Are Our Roads Prepared for Climate Change?

We have all recently seen what happens to the road infrastructure when Global Warming events like the recent floods in Germany, The Netherlands, Belgium, and Austria happen.


Whole road systems swept away by the fierce torrents of water.



In Central parts of Mexico flooding is an annual event. Traditional deep stone road base is always vulnerable to washout. So, roads in this region have for the last ten years have been constructed using RoadCem technology. Unaffected by the weather be it heat, ice and/or rain. The thermal neutrality and waterproof nature of RoadCem bound soil base, will with a tack course bind effectively directly to an asphalt running surface.
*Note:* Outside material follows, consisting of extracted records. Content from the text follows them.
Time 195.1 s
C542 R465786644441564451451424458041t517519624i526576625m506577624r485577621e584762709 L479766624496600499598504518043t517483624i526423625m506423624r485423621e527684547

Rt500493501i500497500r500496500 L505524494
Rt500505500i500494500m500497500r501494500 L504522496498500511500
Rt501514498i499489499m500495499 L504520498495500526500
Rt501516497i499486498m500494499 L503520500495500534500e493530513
To form a stiff elastic structure with excellent recovery attributes, to cope with the frequent repetitive loadings applied by the millions of axle passes for many years.

A UNESCO study in to RoadCem technology, calculated that over a twenty-year period cost savings of over 75% would easily be made, compared to traditional highway design. (See link below)

Constructing roads with RoadCem technology is far a more sustainable method, with large carbon savings. We must all presume that things are changing and that heatwaves and the potential for massive local downpours will only increase.

One thing that will not increase is our legacy of natural stone. Never have we quarried, crushed, and trucked such large quantities of stone about the country. Buildings and roads are nearly all built on foundation beds of crushed natural stone, why!